# 1.6. Getting help and finding documentation¶

**Author**: *Emmanuelle Gouillart*

Rather than knowing all functions in NumPy and SciPy, it is important to find rapidly information throughout the documentation and the available help. Here are some ways to get information:

In Ipython,

`help function`

opens the docstring of the function. Only type the beginning of the function’s name and use tab completion to display the matching functions.In [1]: help(np.van<TAB> In [2]: help(np.vander) Help on _ArrayFunctionDispatcher in module numpy: vander(x, N=None, increasing=False) Generate a Vandermonde matrix. The columns of the output matrix are powers of the input vector. The order of the powers is determined by the `increasing` boolean argument. Specifically, when `increasing` is False, the `i`-th output column is the input vector raised element-wise to the power of ``N - i - 1``. Such a matrix with a geometric progression in each row is named for Alexandre- Theophile Vandermonde. Parameters ---------- x : array_like 1-D input array. N : int, optional Number of columns in the output. If `N` is not specified, a square array is returned (``N = len(x)``). increasing : bool, optional Order of the powers of the columns. If True, the powers increase from left to right, if False (the default) they are reversed. .. versionadded:: 1.9.0 Returns ------- out : ndarray Vandermonde matrix. If `increasing` is False, the first column is ``x^(N-1)``, the second ``x^(N-2)`` and so forth. If `increasing` is True, the columns are ``x^0, x^1, ..., x^(N-1)``. See Also -------- polynomial.polynomial.polyvander Examples -------- >>> x = np.array([1, 2, 3, 5]) >>> N = 3 >>> np.vander(x, N) array([[ 1, 1, 1], [ 4, 2, 1], [ 9, 3, 1], [25, 5, 1]]) >>> np.column_stack([x**(N-1-i) for i in range(N)]) array([[ 1, 1, 1], [ 4, 2, 1], [ 9, 3, 1], [25, 5, 1]]) >>> x = np.array([1, 2, 3, 5]) >>> np.vander(x) array([[ 1, 1, 1, 1], [ 8, 4, 2, 1], [ 27, 9, 3, 1], [125, 25, 5, 1]]) >>> np.vander(x, increasing=True) array([[ 1, 1, 1, 1], [ 1, 2, 4, 8], [ 1, 3, 9, 27], [ 1, 5, 25, 125]]) The determinant of a square Vandermonde matrix is the product of the differences between the values of the input vector: >>> np.linalg.det(np.vander(x)) 48.000000000000043 # may vary >>> (5-3)*(5-2)*(5-1)*(3-2)*(3-1)*(2-1) 48

In Ipython it is not possible to open a separated window for help and
documentation; however one can always open a second `Ipython`

shell
just to display help and docstrings…

Numpy’s and Scipy’s documentations can be browsed online on https://scipy.org and https://numpy.org. The

`search`

button is quite useful inside the reference documentation of the two packages.Tutorials on various topics as well as the complete API with all docstrings are found on this website.

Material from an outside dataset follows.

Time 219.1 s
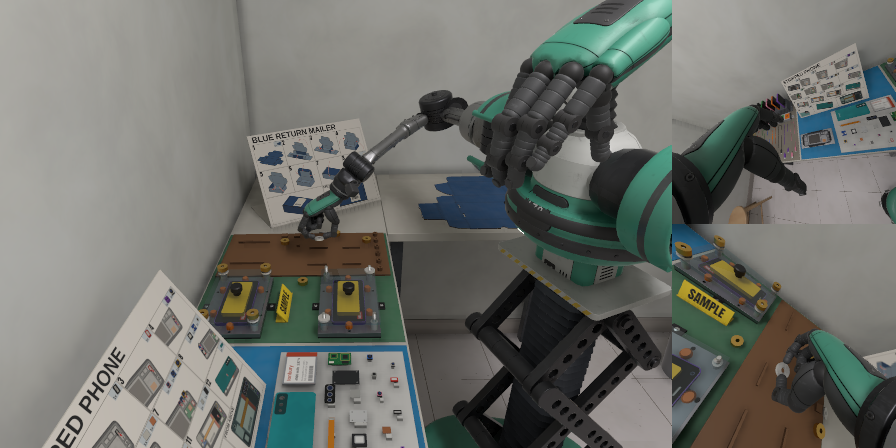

Numpy’s and Scipy’s documentation is enriched and updated on a regular basis by users on a wiki https://numpy.org/doc/stable/. As a result, some docstrings are clearer or more detailed on the wiki, and you may want to read directly the documentation on the wiki instead of the official documentation website. Note that anyone can create an account on the wiki and write better documentation; this is an easy way to contribute to an open-source project and improve the tools you are using!

The SciPy Cookbook https://scipy-cookbook.readthedocs.io gives recipes on many common problems frequently encountered, such as fitting data points, solving ODE, etc.

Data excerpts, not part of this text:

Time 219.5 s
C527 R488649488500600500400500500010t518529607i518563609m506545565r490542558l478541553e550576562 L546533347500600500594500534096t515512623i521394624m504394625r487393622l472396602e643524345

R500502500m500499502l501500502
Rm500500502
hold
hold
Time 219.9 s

Matplotlib’s website https://matplotlib.org/ features a very nice

**gallery**with a large number of plots, each of them shows both the source code and the resulting plot. This is very useful for learning by example. More standard documentation is also available.

Finally, two more “technical” possibilities are useful as well:

In Ipython, the magical function

`%psearch`

search for objects matching patterns. This is useful if, for example, one does not know the exact name of a function.In [3]: import numpy as np

numpy.lookfor looks for keywords inside the docstrings of specified modules.

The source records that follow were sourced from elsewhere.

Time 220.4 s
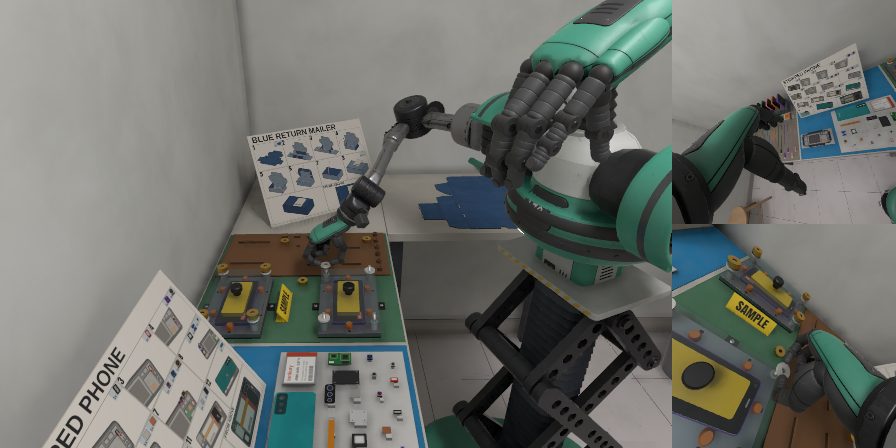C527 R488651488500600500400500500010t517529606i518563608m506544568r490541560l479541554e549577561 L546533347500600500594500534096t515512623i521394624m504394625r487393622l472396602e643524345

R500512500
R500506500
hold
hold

In [4]: np.lookfor('convolution') Search results for 'convolution' -------------------------------- numpy.convolve Returns the discrete, linear convolution of two one-dimensional sequences. numpy.ma.convolve Returns the discrete, linear convolution of two one-dimensional sequences. numpy.polymul Find the product of two polynomials. numpy.bartlett Return the Bartlett window. numpy.correlate Cross-correlation of two 1-dimensional sequences. numpy.vectorize vectorize(pyfunc=np._NoValue, otypes=None, doc=None, excluded=None,

If everything listed above fails (and Google doesn’t have the answer)… don’t despair! There is a vibrant Scientific Python community. Scientific Python is present on various platform. https://scientific-python.org/community/

Packages like SciPy and NumPy also have their own channels. Have a look at their respective websites to find out how to engage with users and maintainers.